Principal Investigator: Margaret Sunitha Selvaraj, PhD

Project Title: Deciphering rare non-coding lipid associations using whole genome sequencing metaanalysis

Abstract: High blood lipids are heritable risk factors for cardiovascular diseases, the leading cause of death worldwide. Recent genome wide association studies (GWAS) have identified hundreds of loci associated to blood lipid levels.

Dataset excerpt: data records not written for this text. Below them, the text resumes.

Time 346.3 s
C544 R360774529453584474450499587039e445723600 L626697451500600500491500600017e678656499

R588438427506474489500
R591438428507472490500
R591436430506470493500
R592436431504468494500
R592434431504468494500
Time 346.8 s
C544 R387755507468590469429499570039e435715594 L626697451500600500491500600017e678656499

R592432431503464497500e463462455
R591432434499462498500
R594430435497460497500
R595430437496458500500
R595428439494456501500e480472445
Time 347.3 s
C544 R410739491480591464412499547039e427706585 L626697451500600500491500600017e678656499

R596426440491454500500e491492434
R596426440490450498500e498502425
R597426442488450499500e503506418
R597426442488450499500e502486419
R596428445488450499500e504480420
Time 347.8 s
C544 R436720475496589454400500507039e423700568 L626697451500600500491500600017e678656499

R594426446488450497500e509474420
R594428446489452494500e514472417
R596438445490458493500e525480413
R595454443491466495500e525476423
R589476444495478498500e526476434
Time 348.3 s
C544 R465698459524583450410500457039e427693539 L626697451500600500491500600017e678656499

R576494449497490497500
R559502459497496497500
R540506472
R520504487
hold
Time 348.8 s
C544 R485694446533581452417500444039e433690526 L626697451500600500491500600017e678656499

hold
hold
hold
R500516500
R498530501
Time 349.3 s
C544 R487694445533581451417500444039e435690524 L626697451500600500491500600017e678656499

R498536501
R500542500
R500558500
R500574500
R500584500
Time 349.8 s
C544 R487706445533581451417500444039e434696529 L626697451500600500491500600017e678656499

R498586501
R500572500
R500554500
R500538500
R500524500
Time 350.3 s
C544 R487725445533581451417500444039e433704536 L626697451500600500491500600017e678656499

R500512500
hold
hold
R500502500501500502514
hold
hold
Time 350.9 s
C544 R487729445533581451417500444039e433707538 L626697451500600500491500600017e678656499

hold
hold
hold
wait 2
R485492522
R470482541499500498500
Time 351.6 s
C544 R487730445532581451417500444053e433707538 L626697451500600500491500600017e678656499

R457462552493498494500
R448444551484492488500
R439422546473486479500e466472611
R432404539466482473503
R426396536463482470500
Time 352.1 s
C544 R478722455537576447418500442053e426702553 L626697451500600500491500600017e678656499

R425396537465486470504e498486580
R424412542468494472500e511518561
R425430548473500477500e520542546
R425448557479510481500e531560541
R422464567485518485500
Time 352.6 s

Meta-analysis of these individual cohorts from multiple-ancestral groups has paved way to the identification of unexplored loci, improved fine mapping of functional variants and increased understanding of polygenic contributions. However, GWAS are robust for common variants discovery, whereas the rare variants, especially rare non-coding variants across the genome are not well studied. Whole genome sequencing (WGS) data provides a platform to study rare non-coding variants, but the difference in sample sizes between meta-analyzed array-genotype GWAS with 1.65 M individuals and whole genome sequencing studies camouflages the contribution of rare non-coding variation to blood lipid levels. Therefore, to gain maximum insights from WGS datasets, here we propose to conduct meta-analysis using whole genome data from TOPMed (Freeze10) and UK Biobank (UKB) for plasma lipid phenotypes. We intend to use state-of-the-art statistical framework to meta-analyze WGS data and replicate the findings in independent samples. Finally, we plan to carry out fine mapping of associated rare variant sets to add knowledge to the association of these variants and plasma lipids.